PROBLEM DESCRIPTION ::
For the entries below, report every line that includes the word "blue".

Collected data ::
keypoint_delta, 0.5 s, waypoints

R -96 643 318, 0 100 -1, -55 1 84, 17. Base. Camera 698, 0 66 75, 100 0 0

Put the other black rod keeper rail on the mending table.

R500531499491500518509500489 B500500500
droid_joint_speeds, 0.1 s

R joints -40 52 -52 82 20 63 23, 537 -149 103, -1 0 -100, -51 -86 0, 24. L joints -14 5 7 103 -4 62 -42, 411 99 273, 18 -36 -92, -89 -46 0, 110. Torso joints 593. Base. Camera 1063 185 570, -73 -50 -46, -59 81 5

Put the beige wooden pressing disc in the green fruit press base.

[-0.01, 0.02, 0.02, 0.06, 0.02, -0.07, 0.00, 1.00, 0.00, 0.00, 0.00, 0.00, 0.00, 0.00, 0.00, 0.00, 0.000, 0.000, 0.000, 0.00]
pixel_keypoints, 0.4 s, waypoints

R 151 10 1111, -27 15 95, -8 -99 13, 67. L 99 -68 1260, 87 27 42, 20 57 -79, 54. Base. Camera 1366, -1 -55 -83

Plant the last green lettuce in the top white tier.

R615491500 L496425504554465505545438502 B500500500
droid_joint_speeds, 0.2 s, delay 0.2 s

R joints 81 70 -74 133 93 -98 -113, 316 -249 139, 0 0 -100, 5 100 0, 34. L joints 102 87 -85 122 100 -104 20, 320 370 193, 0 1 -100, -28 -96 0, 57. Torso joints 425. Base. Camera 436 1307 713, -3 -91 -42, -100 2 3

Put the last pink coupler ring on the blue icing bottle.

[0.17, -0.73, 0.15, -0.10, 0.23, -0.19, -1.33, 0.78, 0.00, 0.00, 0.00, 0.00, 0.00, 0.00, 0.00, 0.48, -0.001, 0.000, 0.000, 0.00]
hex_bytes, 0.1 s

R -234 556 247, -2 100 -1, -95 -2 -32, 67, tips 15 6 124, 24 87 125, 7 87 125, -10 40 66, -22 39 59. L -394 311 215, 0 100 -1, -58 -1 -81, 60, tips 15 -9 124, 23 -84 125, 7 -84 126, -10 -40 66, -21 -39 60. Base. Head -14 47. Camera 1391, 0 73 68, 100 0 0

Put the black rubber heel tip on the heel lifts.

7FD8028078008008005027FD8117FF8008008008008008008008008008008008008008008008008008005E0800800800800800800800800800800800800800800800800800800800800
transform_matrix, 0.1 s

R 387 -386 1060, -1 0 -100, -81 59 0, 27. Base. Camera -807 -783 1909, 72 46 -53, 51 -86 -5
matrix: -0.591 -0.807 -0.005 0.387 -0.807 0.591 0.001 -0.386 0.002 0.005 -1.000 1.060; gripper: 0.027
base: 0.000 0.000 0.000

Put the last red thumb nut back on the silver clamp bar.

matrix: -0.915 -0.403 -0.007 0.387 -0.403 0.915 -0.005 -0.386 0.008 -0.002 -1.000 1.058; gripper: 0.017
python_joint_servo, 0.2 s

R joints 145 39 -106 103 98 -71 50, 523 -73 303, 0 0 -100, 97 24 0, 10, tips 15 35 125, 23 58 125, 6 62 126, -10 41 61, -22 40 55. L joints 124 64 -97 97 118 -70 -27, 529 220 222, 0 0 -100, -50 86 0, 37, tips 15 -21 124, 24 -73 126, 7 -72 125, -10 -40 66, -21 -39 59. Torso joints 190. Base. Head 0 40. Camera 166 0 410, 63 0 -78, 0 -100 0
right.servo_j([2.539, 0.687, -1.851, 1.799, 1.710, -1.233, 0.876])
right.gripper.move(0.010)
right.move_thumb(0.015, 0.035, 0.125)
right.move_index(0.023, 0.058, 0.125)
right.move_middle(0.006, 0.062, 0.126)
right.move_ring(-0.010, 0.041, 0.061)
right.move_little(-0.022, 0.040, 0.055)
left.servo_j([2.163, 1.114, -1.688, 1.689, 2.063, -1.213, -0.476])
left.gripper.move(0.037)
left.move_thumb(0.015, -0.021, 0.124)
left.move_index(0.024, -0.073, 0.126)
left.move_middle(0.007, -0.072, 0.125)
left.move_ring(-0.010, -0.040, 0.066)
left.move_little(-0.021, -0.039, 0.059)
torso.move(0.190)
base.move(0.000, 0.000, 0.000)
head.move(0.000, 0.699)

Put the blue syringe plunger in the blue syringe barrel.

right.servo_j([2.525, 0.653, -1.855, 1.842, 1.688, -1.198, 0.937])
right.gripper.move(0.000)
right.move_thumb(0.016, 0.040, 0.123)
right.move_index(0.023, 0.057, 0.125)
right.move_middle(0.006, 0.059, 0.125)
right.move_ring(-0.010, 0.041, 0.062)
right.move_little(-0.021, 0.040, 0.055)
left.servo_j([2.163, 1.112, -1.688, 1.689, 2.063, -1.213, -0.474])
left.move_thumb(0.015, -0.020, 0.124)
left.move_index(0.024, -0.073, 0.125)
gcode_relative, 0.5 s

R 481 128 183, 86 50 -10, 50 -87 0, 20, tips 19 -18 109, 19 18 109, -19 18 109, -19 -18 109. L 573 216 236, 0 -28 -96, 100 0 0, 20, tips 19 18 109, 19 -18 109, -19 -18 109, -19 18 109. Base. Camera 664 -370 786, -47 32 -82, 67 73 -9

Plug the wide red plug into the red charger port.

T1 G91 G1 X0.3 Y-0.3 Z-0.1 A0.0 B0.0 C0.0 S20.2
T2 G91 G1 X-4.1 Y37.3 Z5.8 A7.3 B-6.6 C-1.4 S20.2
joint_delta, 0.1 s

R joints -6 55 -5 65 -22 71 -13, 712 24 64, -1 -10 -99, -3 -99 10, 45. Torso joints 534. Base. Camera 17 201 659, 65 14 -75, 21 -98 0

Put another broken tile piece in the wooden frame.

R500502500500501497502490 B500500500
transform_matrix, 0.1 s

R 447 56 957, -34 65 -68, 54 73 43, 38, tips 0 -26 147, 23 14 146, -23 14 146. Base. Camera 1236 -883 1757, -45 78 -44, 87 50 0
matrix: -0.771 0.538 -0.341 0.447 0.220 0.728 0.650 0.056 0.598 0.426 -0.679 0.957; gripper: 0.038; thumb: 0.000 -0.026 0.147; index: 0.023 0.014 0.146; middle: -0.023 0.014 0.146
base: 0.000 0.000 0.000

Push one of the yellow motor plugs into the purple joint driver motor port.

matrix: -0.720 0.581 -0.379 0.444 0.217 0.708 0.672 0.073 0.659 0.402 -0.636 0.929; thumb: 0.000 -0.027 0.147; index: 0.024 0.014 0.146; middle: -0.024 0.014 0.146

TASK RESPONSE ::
Put the last pink coupler ring on the blue icing bottle.
Put the blue syringe plunger in the blue syringe barrel.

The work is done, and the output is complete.